Governments rightfully see themselves as stewards of taxpayer’s money and want to deliver value on money invested. Health care budgets are large and health system performance is of great interest to all citizens. As Alberta reorganizes care to focus on care access and reduced wait times, it cannot lose sight of what its people need to be healthy and well and we must think more broadly on what it means to have an effective system. It also needs to consider that the most important parts of the system may lie outside of hospitals and that overcrowding in ERs might reflect failures to invest in strong social and health policy (low barrier access to contraception or universal basic income for example) that have proven economic and public health benefits.
Bottomline, we cannot talk about health care reform in Alberta, without talking to Albertans.

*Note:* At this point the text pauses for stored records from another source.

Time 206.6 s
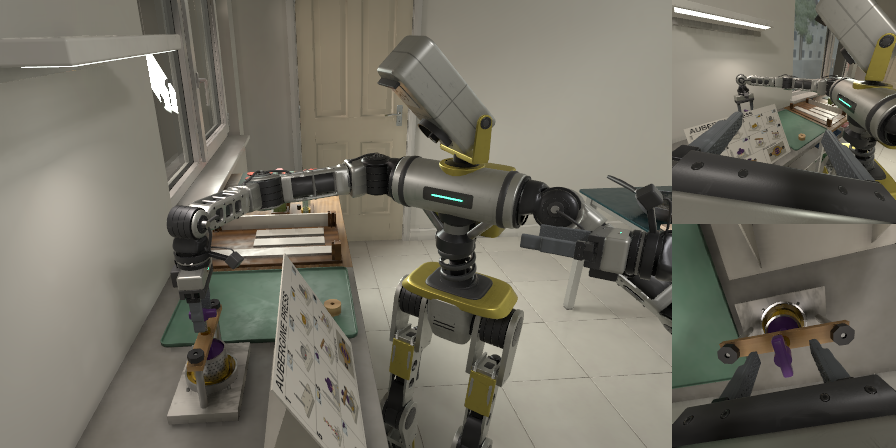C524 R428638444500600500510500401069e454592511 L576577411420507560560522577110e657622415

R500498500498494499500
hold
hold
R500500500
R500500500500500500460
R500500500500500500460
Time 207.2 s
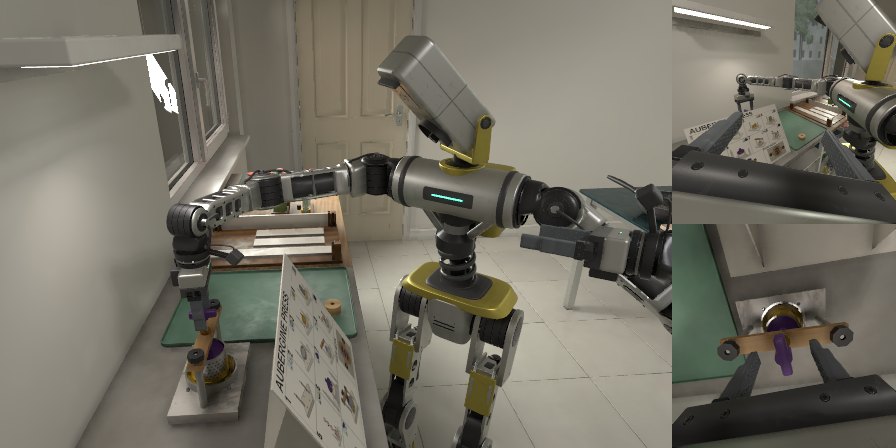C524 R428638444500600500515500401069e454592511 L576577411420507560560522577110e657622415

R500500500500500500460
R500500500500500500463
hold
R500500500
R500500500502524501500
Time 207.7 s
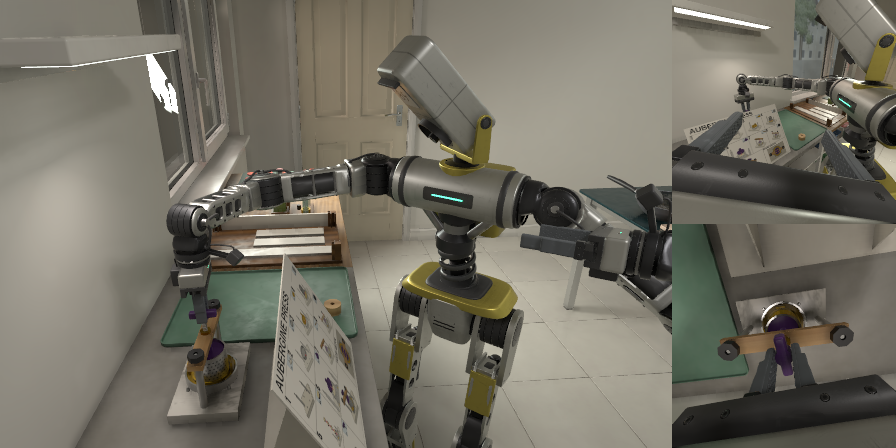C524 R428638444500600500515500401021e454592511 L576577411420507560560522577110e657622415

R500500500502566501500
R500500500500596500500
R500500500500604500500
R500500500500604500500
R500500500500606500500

For instance, we need to speak with new Albertans. Alberta’s population grew by 183,000 people (an increase of 4.1%) in 2023 with most newcomers coming from abroad (62% from the Asian and 16% from the African continents). Currently, there are no systems in place to “onboard” newcomers to our health system, so they are left to access and navigate our challenging system on their own.
We need to speak with young Albertans and their families. Alberta’s population is younger than other provinces with a higher-than-average fertility rate. Young people having children in Alberta creates an ongoing need for pregnancy care and resources to support healthy child development, especially in rural areas of the province.
We need to speak with Albertans living with chronic disease. Nearly a third of adults over the age of 18 live with two or more chronic conditions. We are seeing a rising number of patients admitted to hospital with complex care needs due to chronic disease. As people have more conditions, they have more symptoms, health concerns, and take more medications. They also have an increased risk for mental health concerns and may have a lower quality of life. Chronic diseases are largely managed by patients with guidance from the health care teams that have the medical, pharmacy, nursing, and mental health support to keep people out of hospital and support them to continue their education, raise their families, and go to work (or all the above).
So, as we look at Alberta’s care reorganization, will it address all the health needs of Albertans, or will it just address the limited areas identified by the (metaphorically) blinded few that typically inform health care design? How will the four new health organizations address the unique needs of newcomers, young families or those with complex needs- examples of people that have needs that span the four new organizations?
Being able to see all the complexity of health care demands that we attend to all the information that is available about how our system works. We must listen to citizens and patients and engage them intentionally as we move forward in health care transformation efforts. Health care is an enormous, intricate, dynamic entity, it is absurd to think that that it can be fully understood by just a select few. There are nearly 4.4 million sets of (metaphorical) hands that can provide insight into what is wrong and possible solutions. There simply needs to be a will to listen.